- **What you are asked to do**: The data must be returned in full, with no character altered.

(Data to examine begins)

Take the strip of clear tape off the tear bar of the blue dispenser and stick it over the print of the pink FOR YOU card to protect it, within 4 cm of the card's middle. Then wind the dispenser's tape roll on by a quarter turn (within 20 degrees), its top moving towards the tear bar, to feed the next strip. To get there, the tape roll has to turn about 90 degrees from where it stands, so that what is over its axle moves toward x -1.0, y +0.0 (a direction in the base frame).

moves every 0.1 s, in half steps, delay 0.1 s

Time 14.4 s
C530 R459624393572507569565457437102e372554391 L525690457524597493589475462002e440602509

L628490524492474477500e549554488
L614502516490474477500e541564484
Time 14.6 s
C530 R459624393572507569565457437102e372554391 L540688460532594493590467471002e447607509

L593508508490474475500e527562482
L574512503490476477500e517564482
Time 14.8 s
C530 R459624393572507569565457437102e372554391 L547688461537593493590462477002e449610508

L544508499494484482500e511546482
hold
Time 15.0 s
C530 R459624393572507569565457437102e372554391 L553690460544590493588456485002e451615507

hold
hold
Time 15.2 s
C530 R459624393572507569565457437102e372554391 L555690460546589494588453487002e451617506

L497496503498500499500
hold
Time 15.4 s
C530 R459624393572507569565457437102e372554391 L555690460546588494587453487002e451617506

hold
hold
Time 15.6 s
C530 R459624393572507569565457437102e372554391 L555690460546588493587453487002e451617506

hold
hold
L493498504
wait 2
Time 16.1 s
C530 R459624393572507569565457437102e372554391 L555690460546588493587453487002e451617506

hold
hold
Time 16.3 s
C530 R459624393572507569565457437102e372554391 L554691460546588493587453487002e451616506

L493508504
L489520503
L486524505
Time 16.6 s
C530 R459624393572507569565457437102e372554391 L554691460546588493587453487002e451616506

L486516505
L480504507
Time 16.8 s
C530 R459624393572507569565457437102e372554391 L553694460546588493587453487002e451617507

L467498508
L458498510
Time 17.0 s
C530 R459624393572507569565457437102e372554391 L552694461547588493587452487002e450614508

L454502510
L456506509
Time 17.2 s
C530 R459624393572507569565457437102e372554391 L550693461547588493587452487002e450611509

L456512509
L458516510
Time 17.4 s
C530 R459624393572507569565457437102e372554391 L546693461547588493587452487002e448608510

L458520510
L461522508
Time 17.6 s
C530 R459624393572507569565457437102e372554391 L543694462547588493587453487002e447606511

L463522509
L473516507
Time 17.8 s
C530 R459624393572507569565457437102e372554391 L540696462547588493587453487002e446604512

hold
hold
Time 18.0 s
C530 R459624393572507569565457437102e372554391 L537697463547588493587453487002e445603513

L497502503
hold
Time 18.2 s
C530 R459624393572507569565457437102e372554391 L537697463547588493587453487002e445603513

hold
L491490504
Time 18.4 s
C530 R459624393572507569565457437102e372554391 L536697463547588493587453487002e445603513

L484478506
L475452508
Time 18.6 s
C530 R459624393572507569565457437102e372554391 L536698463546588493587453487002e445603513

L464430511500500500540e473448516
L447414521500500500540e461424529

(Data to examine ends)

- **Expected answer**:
Take the strip of clear tape off the tear bar of the blue dispenser and stick it over the print of the pink FOR YOU card to protect it, within 4 cm of the card's middle. Then wind the dispenser's tape roll on by a quarter turn (within 20 degrees), its top moving towards the tear bar, to feed the next strip. To get there, the tape roll has to turn about 90 degrees from where it stands, so that what is over its axle moves toward x -1.0, y +0.0 (a direction in the base frame).

moves every 0.1 s, in half steps, delay 0.1 s

Time 14.4 s
C530 R459624393572507569565457437102e372554391 L525690457524597493589475462002e440602509

L628490524492474477500e549554488
L614502516490474477500e541564484
Time 14.6 s
C530 R459624393572507569565457437102e372554391 L540688460532594493590467471002e447607509

L593508508490474475500e527562482
L574512503490476477500e517564482
Time 14.8 s
C530 R459624393572507569565457437102e372554391 L547688461537593493590462477002e449610508

L544508499494484482500e511546482
hold
Time 15.0 s
C530 R459624393572507569565457437102e372554391 L553690460544590493588456485002e451615507

hold
hold
Time 15.2 s
C530 R459624393572507569565457437102e372554391 L555690460546589494588453487002e451617506

L497496503498500499500
hold
Time 15.4 s
C530 R459624393572507569565457437102e372554391 L555690460546588494587453487002e451617506

hold
hold
Time 15.6 s
C530 R459624393572507569565457437102e372554391 L555690460546588493587453487002e451617506

hold
hold
L493498504
wait 2
Time 16.1 s
C530 R459624393572507569565457437102e372554391 L555690460546588493587453487002e451617506

hold
hold
Time 16.3 s
C530 R459624393572507569565457437102e372554391 L554691460546588493587453487002e451616506

L493508504
L489520503
L486524505
Time 16.6 s
C530 R459624393572507569565457437102e372554391 L554691460546588493587453487002e451616506

L486516505
L480504507
Time 16.8 s
C530 R459624393572507569565457437102e372554391 L553694460546588493587453487002e451617507

L467498508
L458498510
Time 17.0 s
C530 R459624393572507569565457437102e372554391 L552694461547588493587452487002e450614508

L454502510
L456506509
Time 17.2 s
C530 R459624393572507569565457437102e372554391 L550693461547588493587452487002e450611509

L456512509
L458516510
Time 17.4 s
C530 R459624393572507569565457437102e372554391 L546693461547588493587452487002e448608510

L458520510
L461522508
Time 17.6 s
C530 R459624393572507569565457437102e372554391 L543694462547588493587453487002e447606511

L463522509
L473516507
Time 17.8 s
C530 R459624393572507569565457437102e372554391 L540696462547588493587453487002e446604512

hold
hold
Time 18.0 s
C530 R459624393572507569565457437102e372554391 L537697463547588493587453487002e445603513

L497502503
hold
Time 18.2 s
C530 R459624393572507569565457437102e372554391 L537697463547588493587453487002e445603513

hold
L491490504
Time 18.4 s
C530 R459624393572507569565457437102e372554391 L536697463547588493587453487002e445603513

L484478506
L475452508
Time 18.6 s
C530 R459624393572507569565457437102e372554391 L536698463546588493587453487002e445603513

L464430511500500500540e473448516
L447414521500500500540e461424529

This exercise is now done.